In the evening, shoeless and cross-legged, we ate spicy Korean food then went to a bizarre Hicksville nightclub name of Happy Sundays (where your shoes most definitely needed to be on). At either end of the stage, two gorgeous skinny scantily clad girls gyrated their hips and tossed their long hair to the histrionic Chinese dance music from within metal cages. The lighting was psychedelic. A mass of drunken men cavorted and pushed each other around at the front like bizarre Chinese bumpkin punks. Then, with Clive and Cindy in the middle, everyone started doing the conga, bouncing up and down in a long line, throwing their legs out to either side. Later, a strange masochistic man came onstage and hung crates of beer from hooks embedded in his nipples. Later still, I had three consecutive slow-dances with the lovely Rina, much to the jealous consternation of Danny, her (business only?) partner, who sat sour-faced at the table. It was the first time I had touched a woman in three months. I could feel my erection digging into Rina's hip, but she didn't seem to mind.

In true nighthawk style, we went on to a deserted pool hall, where we got our collective arses kicked by Cindy's brother (who was surely there to give Clive the once-over for the family) and his friends. Back at the hotel, we had to rap on the glass door for ages, before an ancient porter, seemingly of the same age and state of disintegration as the hotel, stumbled out from behind the desk and opened up for us, garbling unintelligibly. As we walked down the dark spooky corridors to our room, I couldn't help wondering what I was doing in this weird place. This question was answered when, all too soon, it was 7 am, and I had two classes of children to teach. Thankfully, the students were more awake than me, and much better behaved.

After a big lunch, we were soon sliding about the icy back-roads to Harbin, in a small van driven by a crazed lunatic who didn't bat an eyelid at overtaking tractors around snow-covered blind corners. In between ducking, flinching and grabbing the nearest chair with white knuckles, Clive and I discussed possible excuses for our disappearance this weekend. Clive decided we should tell everyone we'd been to a place called A Chung, a place I've never heard of and would have found impossible to describe if asked.

As a result of our heavy lunch, we both soon needed the toilet. The driver pulled over in the forecourt of a petrol station and pointed dismissively towards a wooden shed with two symmetrical walls in front of it. This was our toilet. Women to the right, men to the left, separated by a breezeblock divide, the shitter a long thin trench dug into the ground. It was freezing cold, so thankfully the smell wasn't as bad as we'd feared. But, on entering, the sight of it stopped us in our tracks. The trench was filled with a four-foot high pile of frozen faeces. A child-height mountain of sparkling, solid, crystallized dung. It struck me that it would, in fact, be almost impossible to empty the trench, as fifteen minutes after someone had shat, their stools would be frozen solid.

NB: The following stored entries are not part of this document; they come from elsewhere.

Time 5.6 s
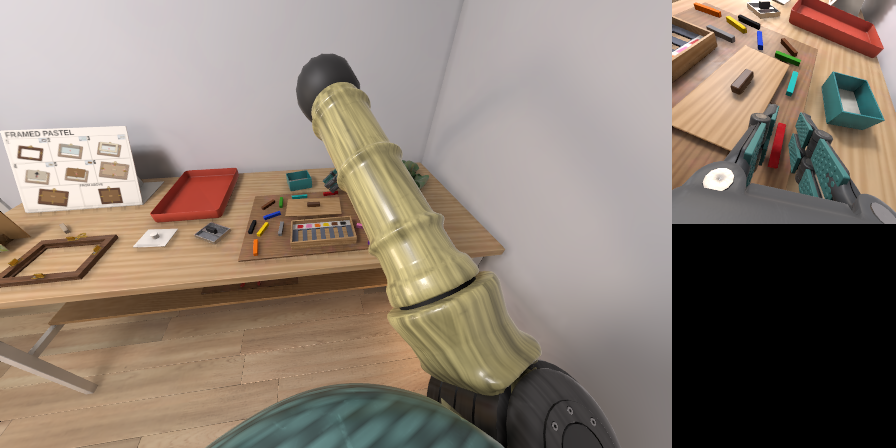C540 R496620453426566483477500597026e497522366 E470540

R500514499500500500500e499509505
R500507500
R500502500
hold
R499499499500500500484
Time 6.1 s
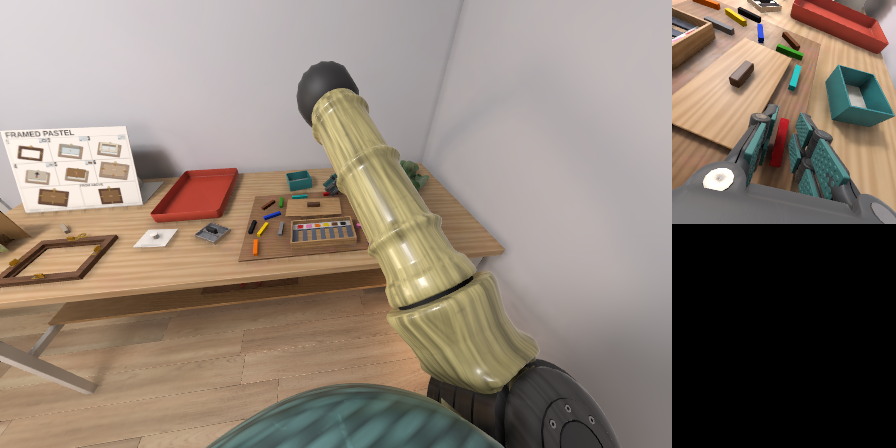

We decided to defy our aching bowels, and settled instead for a piss.

On our return to the college, our alibi proved to be just as big a pile of crap. As soon as we stepped into the 5th floor lounge, J asked us:

'So, how was Wu Chang?'

Are there no secrets in this place?

The Tiger Park

Nothing in this place is ever simple. Anita's mum is visiting right now, and we'd decided to take her to see the tigers on Sun Island. The tigers are said to be more active in the snow than in the summer, so this was the time to see them. Little did we know that, despite the big cats' fearsome size and splendour, it will be the surreal nature of our journey back we'll remember a lot longer.

It takes a bumpy half hour on the number five bus to reach the white, frozen wastes of the far side of Sun Island. Inside the park are around 40-50 big cats, a mixture of cubs, immature adults, grown males and females. The tigers are larger than life, arrogant and striking. First of all, you're taken to an outdoor compound in a little bus, from where you can watch two or three huge males thrown half-cows, legs, haunches, heads (bought by the more ghoulish of the punters), the tigers pouncing and crunching. One massive male came right up to the bus window. You could see its breath on the glass. It straddled the bus, front paws near enough touching the roof, growled, then turned its back on us and proceeded to piss on the windows. The glass froze over yellow-green, the colour of a lime Popsicle, and as it froze we couldn't see anything more.

Next, you go into a yard full of walkways with wire walls, where numerous tigers of different ages are hanging about in pens. The little ones wrestle, the older ones lounge in the corners or pad back and forth restlessly, paws leaving huge indentations in the snow. The orange and black of the cats, and their huge yellow eyes, contrast abruptly with the snow's dirty white. The tigers are gorgeous, and I have never been so close up to an animal of their size and beauty before. Too close, for one shocking moment: I was foolishly trying to poke my camera through a gap in the wire when a large male looked straight at me. Suddenly, from a supine position at the opposite end of the enclosure, in a supple orange blur it had bounded across and had its front paws on the wire where my camera had been a moment earlier. My legs wobbled and I fell back. The tiger growled righteously then strutted slowly away.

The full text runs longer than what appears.